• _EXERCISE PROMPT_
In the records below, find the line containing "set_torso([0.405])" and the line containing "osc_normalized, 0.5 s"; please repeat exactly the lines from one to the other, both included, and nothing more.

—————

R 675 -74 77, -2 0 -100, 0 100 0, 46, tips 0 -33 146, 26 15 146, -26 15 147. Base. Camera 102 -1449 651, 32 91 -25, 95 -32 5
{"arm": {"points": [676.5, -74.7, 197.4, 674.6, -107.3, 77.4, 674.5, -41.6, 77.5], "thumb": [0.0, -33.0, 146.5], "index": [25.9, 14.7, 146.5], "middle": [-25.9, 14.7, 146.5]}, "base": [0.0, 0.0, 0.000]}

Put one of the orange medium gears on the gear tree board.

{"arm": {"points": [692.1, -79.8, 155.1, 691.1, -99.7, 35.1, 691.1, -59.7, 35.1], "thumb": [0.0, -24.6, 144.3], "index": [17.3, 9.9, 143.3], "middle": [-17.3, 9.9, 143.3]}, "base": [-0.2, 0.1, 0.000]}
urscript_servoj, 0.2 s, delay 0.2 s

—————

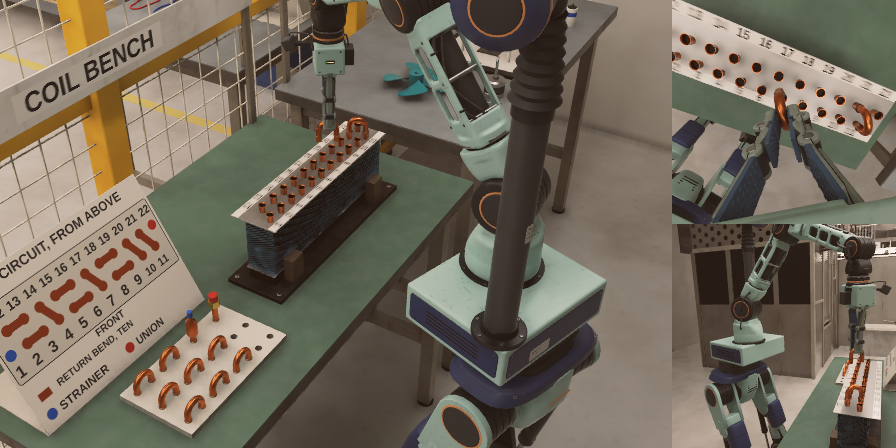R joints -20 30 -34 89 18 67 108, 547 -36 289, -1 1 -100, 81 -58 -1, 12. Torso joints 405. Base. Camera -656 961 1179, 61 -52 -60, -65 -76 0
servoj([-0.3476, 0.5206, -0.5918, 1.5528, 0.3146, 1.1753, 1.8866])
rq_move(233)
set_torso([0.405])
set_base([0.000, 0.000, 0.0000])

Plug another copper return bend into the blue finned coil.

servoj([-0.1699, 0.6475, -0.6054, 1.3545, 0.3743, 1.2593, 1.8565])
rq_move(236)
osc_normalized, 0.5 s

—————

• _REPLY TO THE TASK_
set_torso([0.405])
set_base([0.000, 0.000, 0.0000])

Plug another copper return bend into the blue finned coil.

servoj([-0.1699, 0.6475, -0.6054, 1.3545, 0.3743, 1.2593, 1.8565])
rq_move(236)
osc_normalized, 0.5 s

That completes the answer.